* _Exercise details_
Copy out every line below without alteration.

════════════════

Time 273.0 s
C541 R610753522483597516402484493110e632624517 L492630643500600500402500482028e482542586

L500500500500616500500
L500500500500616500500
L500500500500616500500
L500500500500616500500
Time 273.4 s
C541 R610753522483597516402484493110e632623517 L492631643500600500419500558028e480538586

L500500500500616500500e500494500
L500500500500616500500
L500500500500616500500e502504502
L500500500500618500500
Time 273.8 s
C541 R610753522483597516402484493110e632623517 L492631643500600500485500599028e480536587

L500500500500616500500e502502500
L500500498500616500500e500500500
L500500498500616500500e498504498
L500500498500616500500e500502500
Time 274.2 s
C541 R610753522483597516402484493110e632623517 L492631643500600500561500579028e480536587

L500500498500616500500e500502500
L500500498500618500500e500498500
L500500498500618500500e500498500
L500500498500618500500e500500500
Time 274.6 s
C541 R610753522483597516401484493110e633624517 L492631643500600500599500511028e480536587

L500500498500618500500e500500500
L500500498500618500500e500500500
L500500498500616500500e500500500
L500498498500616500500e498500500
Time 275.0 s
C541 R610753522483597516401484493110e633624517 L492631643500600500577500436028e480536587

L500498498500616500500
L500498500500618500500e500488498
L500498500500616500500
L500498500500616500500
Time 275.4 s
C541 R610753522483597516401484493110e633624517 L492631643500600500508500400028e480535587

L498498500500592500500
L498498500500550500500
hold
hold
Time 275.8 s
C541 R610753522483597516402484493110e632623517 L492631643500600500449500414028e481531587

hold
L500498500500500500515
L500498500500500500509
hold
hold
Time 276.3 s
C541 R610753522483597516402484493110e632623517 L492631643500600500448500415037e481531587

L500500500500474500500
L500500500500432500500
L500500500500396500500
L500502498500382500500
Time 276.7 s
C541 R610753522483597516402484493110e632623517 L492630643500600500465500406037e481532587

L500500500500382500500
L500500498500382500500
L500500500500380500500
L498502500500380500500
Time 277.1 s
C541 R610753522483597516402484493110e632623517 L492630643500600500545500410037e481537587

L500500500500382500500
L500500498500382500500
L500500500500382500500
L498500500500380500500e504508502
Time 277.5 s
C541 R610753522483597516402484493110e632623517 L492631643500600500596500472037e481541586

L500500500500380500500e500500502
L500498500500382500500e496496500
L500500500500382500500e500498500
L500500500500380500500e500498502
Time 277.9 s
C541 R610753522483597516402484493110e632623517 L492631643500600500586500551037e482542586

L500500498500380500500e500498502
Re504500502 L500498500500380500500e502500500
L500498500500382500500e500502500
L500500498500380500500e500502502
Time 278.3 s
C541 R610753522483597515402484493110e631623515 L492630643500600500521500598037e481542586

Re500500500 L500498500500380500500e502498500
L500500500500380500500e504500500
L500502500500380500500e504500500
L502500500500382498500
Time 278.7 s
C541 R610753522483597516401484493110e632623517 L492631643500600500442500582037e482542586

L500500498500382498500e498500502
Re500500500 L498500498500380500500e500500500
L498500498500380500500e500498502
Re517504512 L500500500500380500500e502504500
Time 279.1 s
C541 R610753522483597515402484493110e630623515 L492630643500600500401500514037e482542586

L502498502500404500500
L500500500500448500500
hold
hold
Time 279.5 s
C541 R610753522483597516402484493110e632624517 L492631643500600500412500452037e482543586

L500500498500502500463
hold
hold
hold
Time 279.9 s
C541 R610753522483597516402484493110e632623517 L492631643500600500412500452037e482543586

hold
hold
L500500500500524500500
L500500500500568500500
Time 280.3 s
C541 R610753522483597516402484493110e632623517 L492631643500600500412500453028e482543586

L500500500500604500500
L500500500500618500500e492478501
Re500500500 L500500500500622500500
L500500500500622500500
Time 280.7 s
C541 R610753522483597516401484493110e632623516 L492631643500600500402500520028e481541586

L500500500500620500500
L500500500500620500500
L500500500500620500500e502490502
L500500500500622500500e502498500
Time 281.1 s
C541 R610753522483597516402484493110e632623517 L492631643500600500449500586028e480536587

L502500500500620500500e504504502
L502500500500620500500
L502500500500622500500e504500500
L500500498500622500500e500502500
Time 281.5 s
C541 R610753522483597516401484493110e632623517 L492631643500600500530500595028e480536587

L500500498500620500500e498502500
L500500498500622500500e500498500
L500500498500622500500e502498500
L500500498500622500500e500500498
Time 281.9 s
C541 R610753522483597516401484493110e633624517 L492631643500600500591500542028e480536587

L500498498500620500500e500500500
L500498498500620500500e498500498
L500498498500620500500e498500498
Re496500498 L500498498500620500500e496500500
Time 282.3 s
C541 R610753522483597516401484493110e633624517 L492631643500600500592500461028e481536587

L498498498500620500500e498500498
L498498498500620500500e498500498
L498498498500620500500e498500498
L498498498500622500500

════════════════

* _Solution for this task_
Time 273.0 s
C541 R610753522483597516402484493110e632624517 L492630643500600500402500482028e482542586

L500500500500616500500
L500500500500616500500
L500500500500616500500
L500500500500616500500
Time 273.4 s
C541 R610753522483597516402484493110e632623517 L492631643500600500419500558028e480538586

L500500500500616500500e500494500
L500500500500616500500
L500500500500616500500e502504502
L500500500500618500500
Time 273.8 s
C541 R610753522483597516402484493110e632623517 L492631643500600500485500599028e480536587

L500500500500616500500e502502500
L500500498500616500500e500500500
L500500498500616500500e498504498
L500500498500616500500e500502500
Time 274.2 s
C541 R610753522483597516402484493110e632623517 L492631643500600500561500579028e480536587

L500500498500616500500e500502500
L500500498500618500500e500498500
L500500498500618500500e500498500
L500500498500618500500e500500500
Time 274.6 s
C541 R610753522483597516401484493110e633624517 L492631643500600500599500511028e480536587

L500500498500618500500e500500500
L500500498500618500500e500500500
L500500498500616500500e500500500
L500498498500616500500e498500500
Time 275.0 s
C541 R610753522483597516401484493110e633624517 L492631643500600500577500436028e480536587

L500498498500616500500
L500498500500618500500e500488498
L500498500500616500500
L500498500500616500500
Time 275.4 s
C541 R610753522483597516401484493110e633624517 L492631643500600500508500400028e480535587

L498498500500592500500
L498498500500550500500
hold
hold
Time 275.8 s
C541 R610753522483597516402484493110e632623517 L492631643500600500449500414028e481531587

hold
L500498500500500500515
L500498500500500500509
hold
hold
Time 276.3 s
C541 R610753522483597516402484493110e632623517 L492631643500600500448500415037e481531587

L500500500500474500500
L500500500500432500500
L500500500500396500500
L500502498500382500500
Time 276.7 s
C541 R610753522483597516402484493110e632623517 L492630643500600500465500406037e481532587

L500500500500382500500
L500500498500382500500
L500500500500380500500
L498502500500380500500
Time 277.1 s
C541 R610753522483597516402484493110e632623517 L492630643500600500545500410037e481537587

L500500500500382500500
L500500498500382500500
L500500500500382500500
L498500500500380500500e504508502
Time 277.5 s
C541 R610753522483597516402484493110e632623517 L492631643500600500596500472037e481541586

L500500500500380500500e500500502
L500498500500382500500e496496500
L500500500500382500500e500498500
L500500500500380500500e500498502
Time 277.9 s
C541 R610753522483597516402484493110e632623517 L492631643500600500586500551037e482542586

L500500498500380500500e500498502
Re504500502 L500498500500380500500e502500500
L500498500500382500500e500502500
L500500498500380500500e500502502
Time 278.3 s
C541 R610753522483597515402484493110e631623515 L492630643500600500521500598037e481542586

Re500500500 L500498500500380500500e502498500
L500500500500380500500e504500500
L500502500500380500500e504500500
L502500500500382498500
Time 278.7 s
C541 R610753522483597516401484493110e632623517 L492631643500600500442500582037e482542586

L500500498500382498500e498500502
Re500500500 L498500498500380500500e500500500
L498500498500380500500e500498502
Re517504512 L500500500500380500500e502504500
Time 279.1 s
C541 R610753522483597515402484493110e630623515 L492630643500600500401500514037e482542586

L502498502500404500500
L500500500500448500500
hold
hold
Time 279.5 s
C541 R610753522483597516402484493110e632624517 L492631643500600500412500452037e482543586

L500500498500502500463
hold
hold
hold
Time 279.9 s
C541 R610753522483597516402484493110e632623517 L492631643500600500412500452037e482543586

hold
hold
L500500500500524500500
L500500500500568500500
Time 280.3 s
C541 R610753522483597516402484493110e632623517 L492631643500600500412500453028e482543586

L500500500500604500500
L500500500500618500500e492478501
Re500500500 L500500500500622500500
L500500500500622500500
Time 280.7 s
C541 R610753522483597516401484493110e632623516 L492631643500600500402500520028e481541586

L500500500500620500500
L500500500500620500500
L500500500500620500500e502490502
L500500500500622500500e502498500
Time 281.1 s
C541 R610753522483597516402484493110e632623517 L492631643500600500449500586028e480536587

L502500500500620500500e504504502
L502500500500620500500
L502500500500622500500e504500500
L500500498500622500500e500502500
Time 281.5 s
C541 R610753522483597516401484493110e632623517 L492631643500600500530500595028e480536587

L500500498500620500500e498502500
L500500498500622500500e500498500
L500500498500622500500e502498500
L500500498500622500500e500500498
Time 281.9 s
C541 R610753522483597516401484493110e633624517 L492631643500600500591500542028e480536587

L500498498500620500500e500500500
L500498498500620500500e498500498
L500498498500620500500e498500498
Re496500498 L500498498500620500500e496500500
Time 282.3 s
C541 R610753522483597516401484493110e633624517 L492631643500600500592500461028e481536587

L498498498500620500500e498500498
L498498498500620500500e498500498
L498498498500620500500e498500498
L498498498500622500500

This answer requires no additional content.